As discussed in Part 1, a director has roles that are distinct from that of a manager. A director can be an employee or non-member of the business appointed by the shareholder at its general meeting. The director oversees the management and monitors the implementation of the business strategy.
Directors are jointly referred to as ‘the Board’ or ‘Board of Directors.’ They are the governing (decision-making) body that sets the vision and direction of the business and guides the policies, plans and strategies.
A director directs the business, while a manager manages the day-to-day operations. A manager performs his/her duties only relative to what the director prescribes. Here are some distinct aspects of a director’s role in a business.
Expectations of a director:
1. On vision: Directors define the business vision, setting the standards and principles of the business.
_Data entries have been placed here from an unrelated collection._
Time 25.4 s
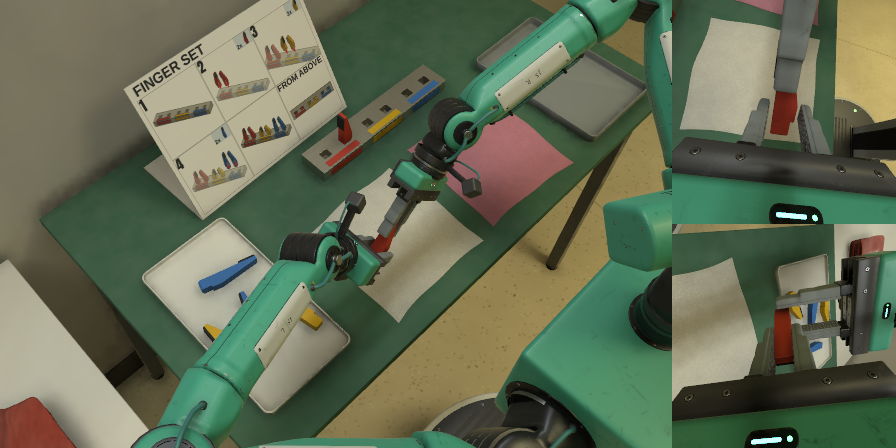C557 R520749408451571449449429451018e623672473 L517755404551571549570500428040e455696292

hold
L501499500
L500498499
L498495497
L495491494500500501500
2. On leadership: The director is the one who gives fundamental focus and governance to the business. He is like the legislative arm of government that makes and decides the law that will govern your business.
3. On functions: Directors provide overall direction for the business. They oversee the programs and procedures and ensure that managers carry out their duties diligently to implement the strategy.
4. On planning: Directors set the vision and the long-term strategic plan of the business.
5. On accountability: Directors are appointed by the shareholders and remain accountable to the shareholders and other stakeholders of the business.
Directors have a greater responsibility than managers because they determine the culture, practices, and to a large extent, the failure or success of the business.